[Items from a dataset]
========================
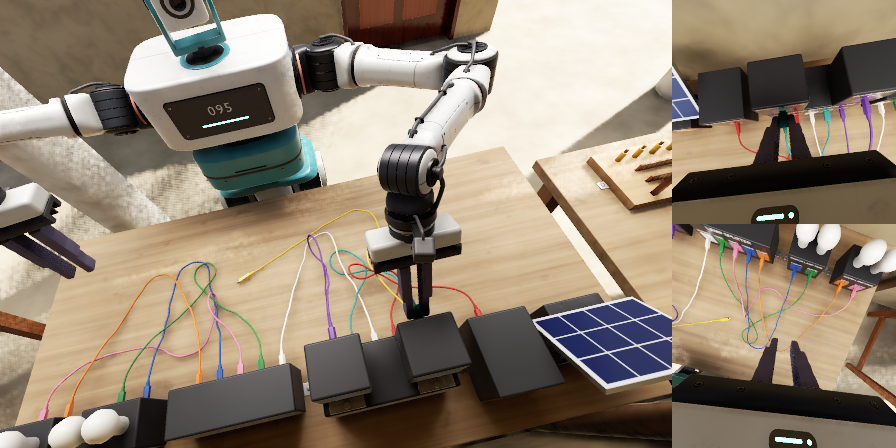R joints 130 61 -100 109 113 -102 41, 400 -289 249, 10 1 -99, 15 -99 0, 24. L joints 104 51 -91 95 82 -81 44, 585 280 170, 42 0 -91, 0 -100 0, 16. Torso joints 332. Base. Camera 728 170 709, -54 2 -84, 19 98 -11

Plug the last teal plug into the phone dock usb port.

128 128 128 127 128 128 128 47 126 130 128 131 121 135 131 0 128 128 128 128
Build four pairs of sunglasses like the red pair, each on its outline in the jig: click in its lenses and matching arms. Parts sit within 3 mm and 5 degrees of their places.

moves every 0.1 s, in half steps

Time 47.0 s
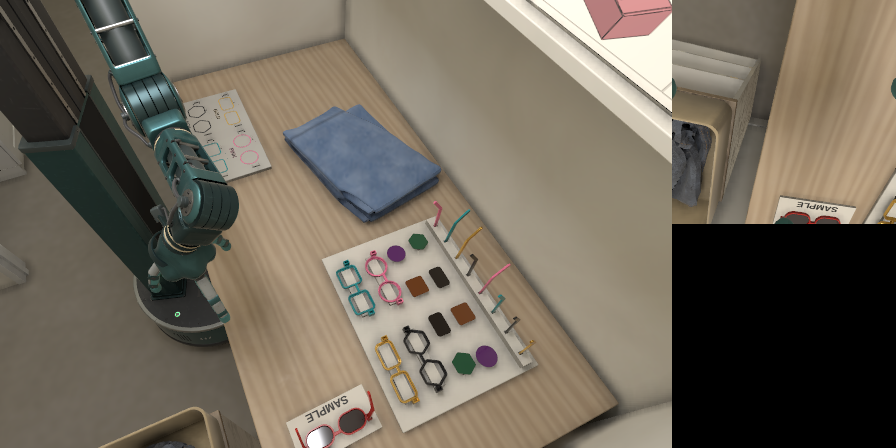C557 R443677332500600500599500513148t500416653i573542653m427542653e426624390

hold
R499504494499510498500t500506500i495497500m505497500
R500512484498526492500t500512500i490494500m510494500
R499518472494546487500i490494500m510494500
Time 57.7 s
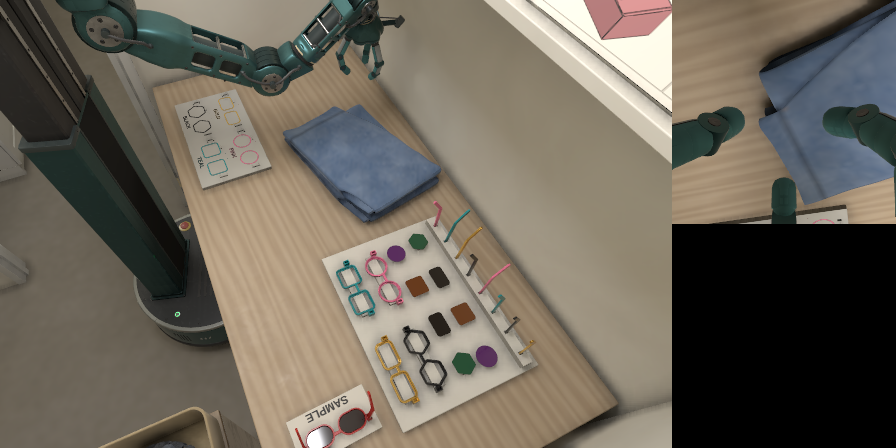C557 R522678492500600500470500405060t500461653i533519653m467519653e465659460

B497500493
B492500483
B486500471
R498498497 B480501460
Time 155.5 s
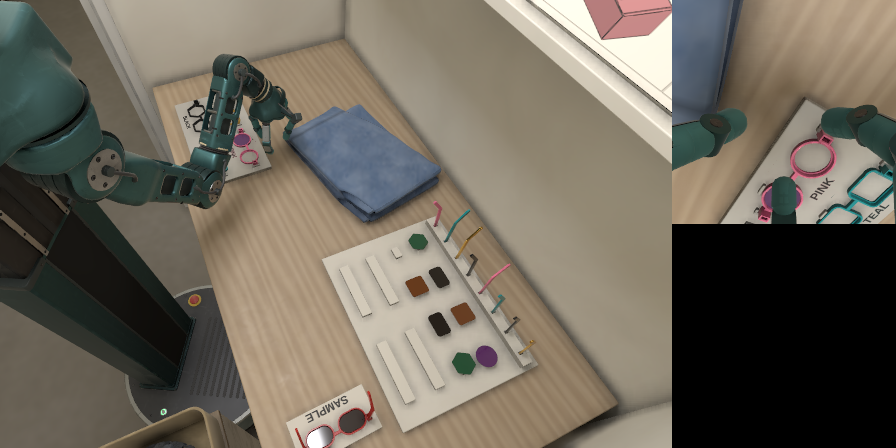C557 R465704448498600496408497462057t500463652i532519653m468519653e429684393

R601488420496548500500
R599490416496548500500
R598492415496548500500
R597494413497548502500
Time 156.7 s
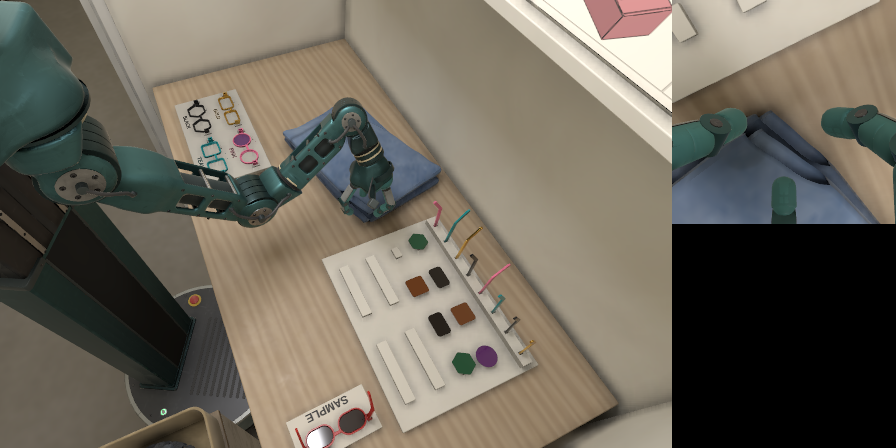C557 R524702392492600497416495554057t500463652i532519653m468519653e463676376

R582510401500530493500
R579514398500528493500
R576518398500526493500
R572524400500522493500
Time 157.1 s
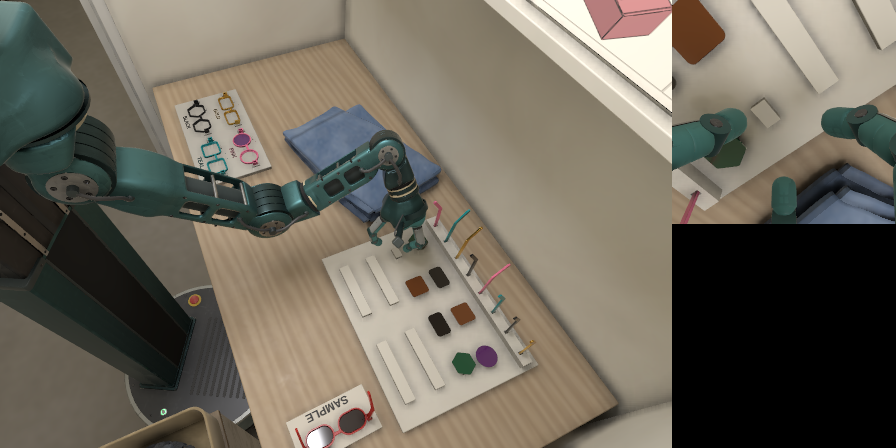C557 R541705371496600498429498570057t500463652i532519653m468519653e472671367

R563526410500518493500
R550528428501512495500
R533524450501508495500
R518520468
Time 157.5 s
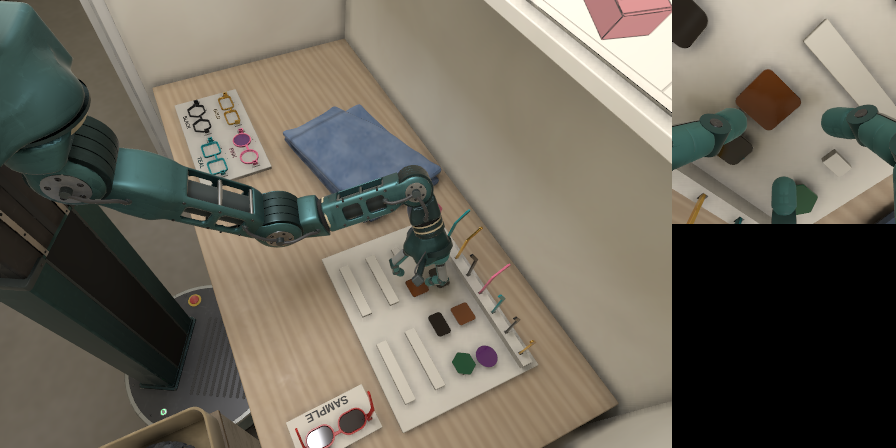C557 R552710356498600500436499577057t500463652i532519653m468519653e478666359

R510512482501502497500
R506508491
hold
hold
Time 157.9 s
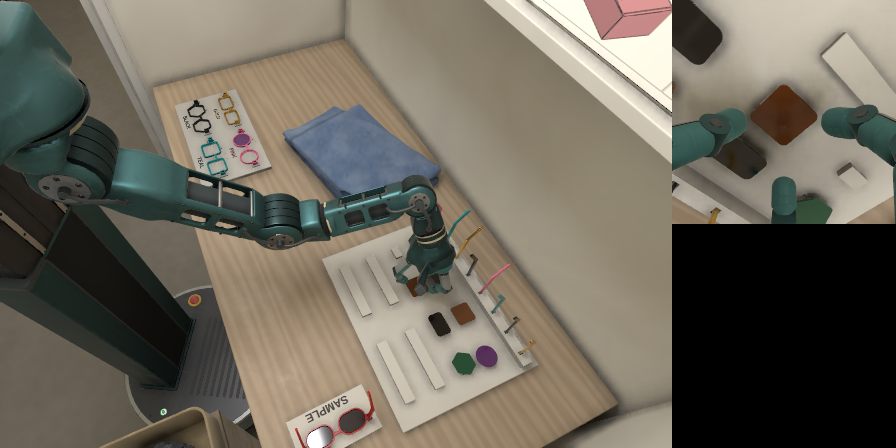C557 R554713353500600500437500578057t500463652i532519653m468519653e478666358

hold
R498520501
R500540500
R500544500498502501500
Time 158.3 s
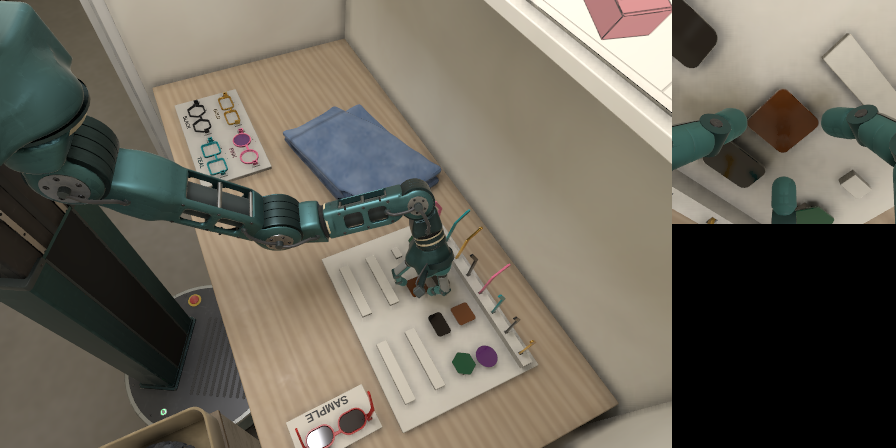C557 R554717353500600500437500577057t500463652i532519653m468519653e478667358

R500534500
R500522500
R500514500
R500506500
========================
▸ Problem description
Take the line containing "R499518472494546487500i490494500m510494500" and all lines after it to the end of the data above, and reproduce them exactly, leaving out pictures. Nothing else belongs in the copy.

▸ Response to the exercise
R499518472494546487500i490494500m510494500
Time 57.7 s
C557 R522678492500600500470500405060t500461653i533519653m467519653e465659460

B497500493
B492500483
B486500471
R498498497 B480501460
Time 155.5 s
C557 R465704448498600496408497462057t500463652i532519653m468519653e429684393

R601488420496548500500
R599490416496548500500
R598492415496548500500
R597494413497548502500
Time 156.7 s
C557 R524702392492600497416495554057t500463652i532519653m468519653e463676376

R582510401500530493500
R579514398500528493500
R576518398500526493500
R572524400500522493500
Time 157.1 s
C557 R541705371496600498429498570057t500463652i532519653m468519653e472671367

R563526410500518493500
R550528428501512495500
R533524450501508495500
R518520468
Time 157.5 s
C557 R552710356498600500436499577057t500463652i532519653m468519653e478666359

R510512482501502497500
R506508491
hold
hold
Time 157.9 s
C557 R554713353500600500437500578057t500463652i532519653m468519653e478666358

hold
R498520501
R500540500
R500544500498502501500
Time 158.3 s
C557 R554717353500600500437500577057t500463652i532519653m468519653e478667358

R500534500
R500522500
R500514500
R500506500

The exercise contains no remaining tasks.